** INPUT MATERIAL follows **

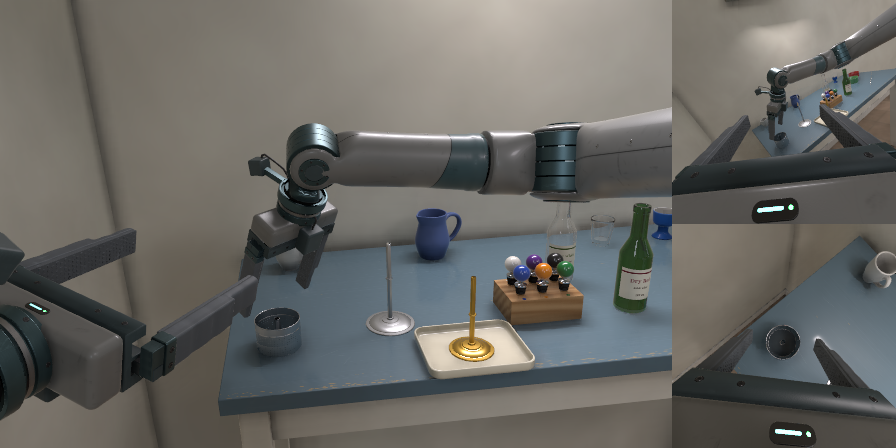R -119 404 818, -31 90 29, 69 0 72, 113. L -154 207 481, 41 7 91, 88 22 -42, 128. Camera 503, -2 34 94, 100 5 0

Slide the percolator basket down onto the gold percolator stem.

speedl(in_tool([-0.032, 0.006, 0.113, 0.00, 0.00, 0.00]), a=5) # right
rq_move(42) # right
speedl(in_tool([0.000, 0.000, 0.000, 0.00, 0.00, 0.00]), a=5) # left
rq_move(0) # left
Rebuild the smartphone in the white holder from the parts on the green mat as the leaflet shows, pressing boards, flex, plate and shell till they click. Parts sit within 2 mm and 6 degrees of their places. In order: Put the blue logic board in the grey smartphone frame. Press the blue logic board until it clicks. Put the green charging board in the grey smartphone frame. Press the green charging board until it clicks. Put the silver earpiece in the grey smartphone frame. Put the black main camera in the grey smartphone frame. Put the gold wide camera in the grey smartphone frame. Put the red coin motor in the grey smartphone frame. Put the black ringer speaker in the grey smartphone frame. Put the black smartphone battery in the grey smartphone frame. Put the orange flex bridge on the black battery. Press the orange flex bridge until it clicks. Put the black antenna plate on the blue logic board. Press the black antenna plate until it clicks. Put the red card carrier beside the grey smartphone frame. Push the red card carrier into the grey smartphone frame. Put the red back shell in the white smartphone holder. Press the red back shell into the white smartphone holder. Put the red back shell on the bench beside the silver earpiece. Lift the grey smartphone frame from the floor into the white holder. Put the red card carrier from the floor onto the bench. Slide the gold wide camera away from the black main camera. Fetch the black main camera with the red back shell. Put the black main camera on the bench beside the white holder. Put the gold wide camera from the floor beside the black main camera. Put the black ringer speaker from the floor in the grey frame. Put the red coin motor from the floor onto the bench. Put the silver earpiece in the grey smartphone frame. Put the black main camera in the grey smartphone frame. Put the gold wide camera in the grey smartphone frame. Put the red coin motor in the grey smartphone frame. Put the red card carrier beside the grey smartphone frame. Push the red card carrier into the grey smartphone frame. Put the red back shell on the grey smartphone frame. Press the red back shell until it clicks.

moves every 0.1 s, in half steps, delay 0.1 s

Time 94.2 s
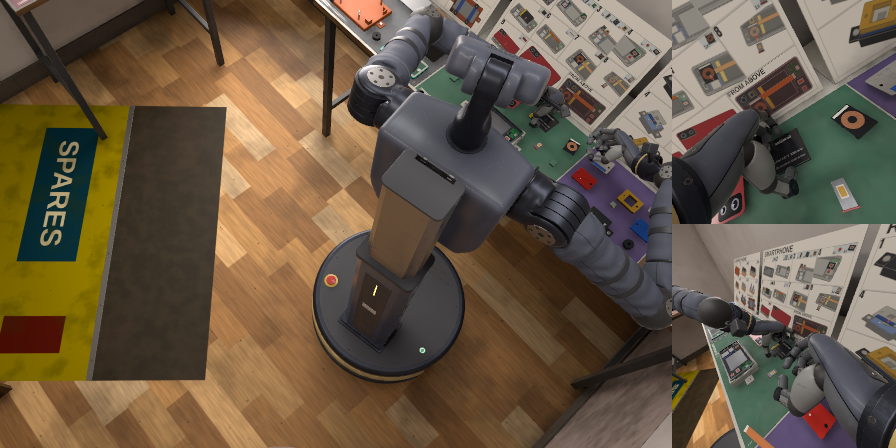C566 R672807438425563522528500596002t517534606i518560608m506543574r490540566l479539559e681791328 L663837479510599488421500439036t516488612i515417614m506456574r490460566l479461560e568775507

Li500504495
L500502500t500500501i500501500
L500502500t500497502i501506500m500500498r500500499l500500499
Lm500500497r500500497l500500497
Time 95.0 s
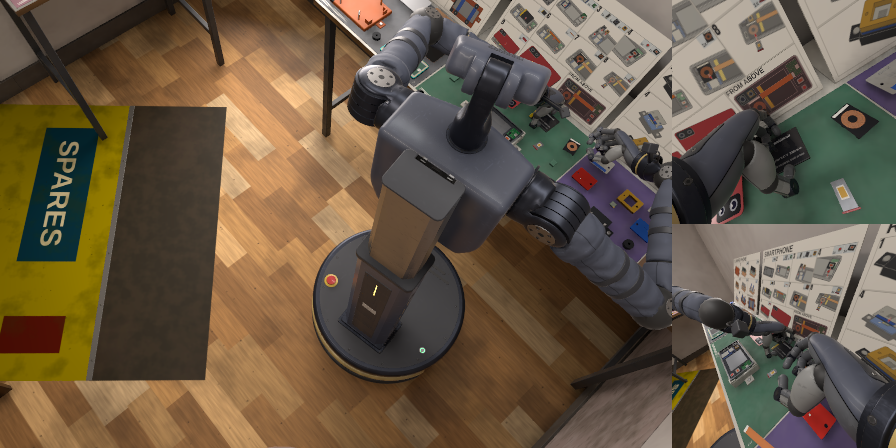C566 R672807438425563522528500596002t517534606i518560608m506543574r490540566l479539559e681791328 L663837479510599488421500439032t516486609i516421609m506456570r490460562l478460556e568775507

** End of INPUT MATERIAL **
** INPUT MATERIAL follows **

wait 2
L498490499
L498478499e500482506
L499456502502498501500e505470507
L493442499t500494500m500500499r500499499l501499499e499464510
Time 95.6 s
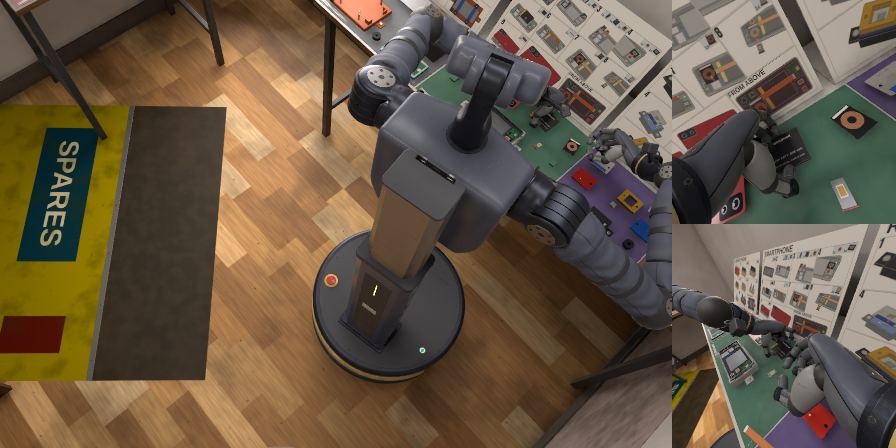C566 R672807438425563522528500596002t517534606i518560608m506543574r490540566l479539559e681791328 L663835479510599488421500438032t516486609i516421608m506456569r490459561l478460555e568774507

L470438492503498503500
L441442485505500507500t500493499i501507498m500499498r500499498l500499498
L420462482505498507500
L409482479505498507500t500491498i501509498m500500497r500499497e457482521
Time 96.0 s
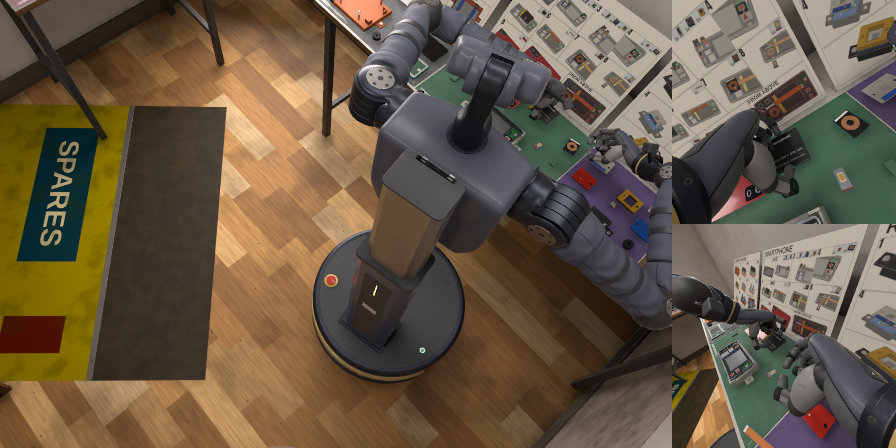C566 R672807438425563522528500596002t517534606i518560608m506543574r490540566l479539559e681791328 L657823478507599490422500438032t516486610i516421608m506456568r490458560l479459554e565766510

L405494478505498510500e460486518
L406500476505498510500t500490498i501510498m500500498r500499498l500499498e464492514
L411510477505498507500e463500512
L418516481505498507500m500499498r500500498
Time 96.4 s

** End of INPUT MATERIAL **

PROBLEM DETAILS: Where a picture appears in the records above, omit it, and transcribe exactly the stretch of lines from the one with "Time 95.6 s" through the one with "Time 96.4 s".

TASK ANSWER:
Time 95.6 s
C566 R672807438425563522528500596002t517534606i518560608m506543574r490540566l479539559e681791328 L663835479510599488421500438032t516486609i516421608m506456569r490459561l478460555e568774507

L470438492503498503500
L441442485505500507500t500493499i501507498m500499498r500499498l500499498
L420462482505498507500
L409482479505498507500t500491498i501509498m500500497r500499497e457482521
Time 96.0 s
C566 R672807438425563522528500596002t517534606i518560608m506543574r490540566l479539559e681791328 L657823478507599490422500438032t516486610i516421608m506456568r490458560l479459554e565766510

L405494478505498510500e460486518
L406500476505498510500t500490498i501510498m500500498r500499498l500499498e464492514
L411510477505498507500e463500512
L418516481505498507500m500499498r500500498
Time 96.4 s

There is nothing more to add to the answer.